The Council of Small Business Organisations (COSBOA) has warned of a critical cost crisis gripping Australia’s small business sector.
Citing rising inflation, operational costs, and labor burdens, COSBOA is urging for a measured approach to upcoming wage increases.”Small businesses are facing a perfect storm,” said a spokesperson for COSBOA. “Inflation is squeezing profit margins, rents and utilities are on the rise, and labor costs remain a significant challenge, particularly in sectors like hospitality.”
This confluence of factors has led to a significant decline in business confidence and a concerning rise in insolvencies. To address these issues, COSBOA is advocating for a legislative wage rise of between 2-3% for this year. “We recognize the need for fair wages,” the spokesperson continued, “but significant increases would threaten the financial sustainability of many small businesses. Our goal is to find a balance that ensures a livable wage for employees while protecting the long-term viability of this crucial sector, which is essential for job creation and economic growth.”

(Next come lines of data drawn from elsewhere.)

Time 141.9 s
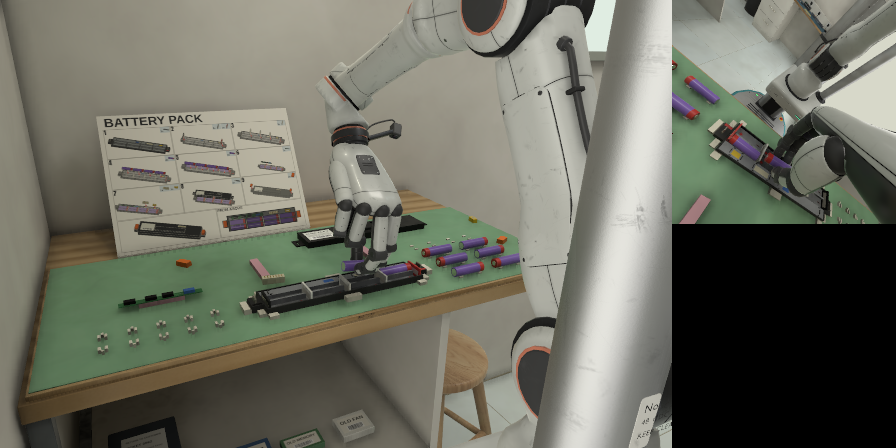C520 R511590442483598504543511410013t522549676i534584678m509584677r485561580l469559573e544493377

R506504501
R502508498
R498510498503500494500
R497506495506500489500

COSBOA has put forth additional measures to bolster support for small businesses, including appointing a small business representative to the Fair Work Wage Determination Panel. This move aims to ensure that small business voices are represented in crucial wage decisions. Moreover, COSBOA advocates for reducing compliance burdens to free up resources for small businesses, enabling them to concentrate on core operations. Additionally, they stress the importance of prioritizing productivity-boosting initiatives, potentially allowing businesses to absorb wage increases without sacrificing profitability.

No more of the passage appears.